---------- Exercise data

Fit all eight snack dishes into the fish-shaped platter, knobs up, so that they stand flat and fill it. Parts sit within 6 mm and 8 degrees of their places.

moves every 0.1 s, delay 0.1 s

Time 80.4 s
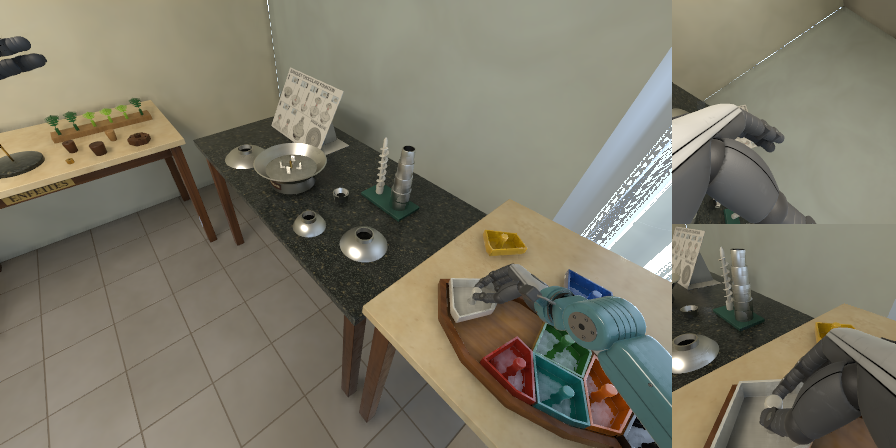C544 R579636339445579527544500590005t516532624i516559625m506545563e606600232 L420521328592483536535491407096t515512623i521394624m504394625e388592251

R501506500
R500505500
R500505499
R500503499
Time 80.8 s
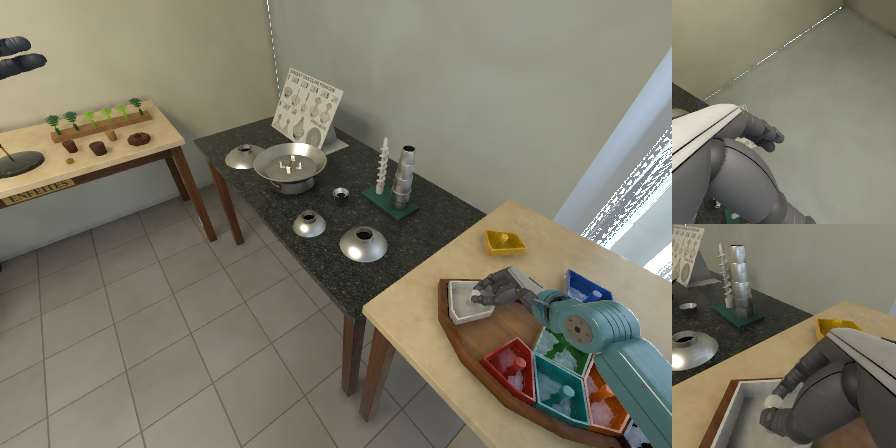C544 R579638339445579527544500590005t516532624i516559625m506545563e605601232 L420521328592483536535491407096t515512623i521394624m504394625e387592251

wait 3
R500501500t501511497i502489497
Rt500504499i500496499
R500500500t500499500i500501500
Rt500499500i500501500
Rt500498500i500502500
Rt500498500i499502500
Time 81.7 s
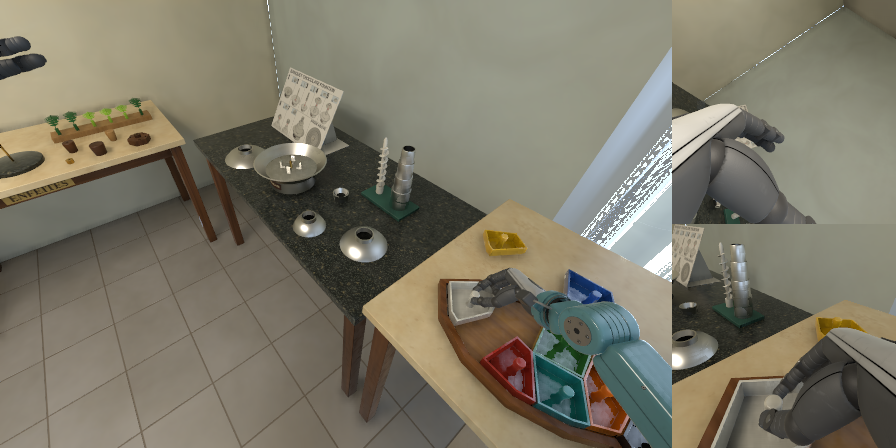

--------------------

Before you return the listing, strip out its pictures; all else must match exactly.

Fit all eight snack dishes into the fish-shaped platter, knobs up, so that they stand flat and fill it. Parts sit within 6 mm and 8 degrees of their places.

moves every 0.1 s, delay 0.1 s

Time 80.4 s
C544 R579636339445579527544500590005t516532624i516559625m506545563e606600232 L420521328592483536535491407096t515512623i521394624m504394625e388592251

R501506500
R500505500
R500505499
R500503499
Time 80.8 s
C544 R579638339445579527544500590005t516532624i516559625m506545563e605601232 L420521328592483536535491407096t515512623i521394624m504394625e387592251

wait 3
R500501500t501511497i502489497
Rt500504499i500496499
R500500500t500499500i500501500
Rt500499500i500501500
Rt500498500i500502500
Rt500498500i499502500
Time 81.7 s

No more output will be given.